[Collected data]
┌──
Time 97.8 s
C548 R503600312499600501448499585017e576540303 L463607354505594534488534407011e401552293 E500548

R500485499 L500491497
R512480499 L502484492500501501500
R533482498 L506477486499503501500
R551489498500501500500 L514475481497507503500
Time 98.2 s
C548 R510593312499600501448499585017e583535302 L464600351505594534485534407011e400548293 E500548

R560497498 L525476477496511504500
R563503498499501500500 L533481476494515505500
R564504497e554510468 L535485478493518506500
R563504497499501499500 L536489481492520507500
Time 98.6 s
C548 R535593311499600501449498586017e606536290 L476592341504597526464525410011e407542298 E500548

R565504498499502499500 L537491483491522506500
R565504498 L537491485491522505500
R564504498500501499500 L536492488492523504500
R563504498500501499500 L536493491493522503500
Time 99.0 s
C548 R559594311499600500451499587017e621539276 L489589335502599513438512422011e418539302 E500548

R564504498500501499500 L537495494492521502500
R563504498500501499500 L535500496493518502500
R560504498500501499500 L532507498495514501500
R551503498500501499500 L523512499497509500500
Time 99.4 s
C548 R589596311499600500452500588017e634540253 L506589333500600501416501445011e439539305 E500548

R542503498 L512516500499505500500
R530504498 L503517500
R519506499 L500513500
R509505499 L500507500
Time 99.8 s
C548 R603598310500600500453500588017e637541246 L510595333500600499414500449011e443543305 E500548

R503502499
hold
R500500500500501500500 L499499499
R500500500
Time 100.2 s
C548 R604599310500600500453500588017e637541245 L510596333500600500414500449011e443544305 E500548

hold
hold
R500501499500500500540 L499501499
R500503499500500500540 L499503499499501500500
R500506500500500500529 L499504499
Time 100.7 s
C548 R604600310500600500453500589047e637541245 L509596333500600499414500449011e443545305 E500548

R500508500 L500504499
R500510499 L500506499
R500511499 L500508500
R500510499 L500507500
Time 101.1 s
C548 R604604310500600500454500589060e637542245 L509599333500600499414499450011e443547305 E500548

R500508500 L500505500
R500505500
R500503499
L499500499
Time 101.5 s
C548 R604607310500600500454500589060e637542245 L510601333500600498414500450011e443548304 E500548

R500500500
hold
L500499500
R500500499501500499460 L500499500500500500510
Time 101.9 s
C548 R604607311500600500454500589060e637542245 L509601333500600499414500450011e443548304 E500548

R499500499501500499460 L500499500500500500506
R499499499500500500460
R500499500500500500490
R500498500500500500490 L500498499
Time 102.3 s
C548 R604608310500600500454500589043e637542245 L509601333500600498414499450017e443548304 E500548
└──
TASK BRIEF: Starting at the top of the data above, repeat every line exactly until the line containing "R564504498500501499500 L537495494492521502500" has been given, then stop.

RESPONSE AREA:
Time 97.8 s
C548 R503600312499600501448499585017e576540303 L463607354505594534488534407011e401552293 E500548

R500485499 L500491497
R512480499 L502484492500501501500
R533482498 L506477486499503501500
R551489498500501500500 L514475481497507503500
Time 98.2 s
C548 R510593312499600501448499585017e583535302 L464600351505594534485534407011e400548293 E500548

R560497498 L525476477496511504500
R563503498499501500500 L533481476494515505500
R564504497e554510468 L535485478493518506500
R563504497499501499500 L536489481492520507500
Time 98.6 s
C548 R535593311499600501449498586017e606536290 L476592341504597526464525410011e407542298 E500548

R565504498499502499500 L537491483491522506500
R565504498 L537491485491522505500
R564504498500501499500 L536492488492523504500
R563504498500501499500 L536493491493522503500
Time 99.0 s
C548 R559594311499600500451499587017e621539276 L489589335502599513438512422011e418539302 E500548

R564504498500501499500 L537495494492521502500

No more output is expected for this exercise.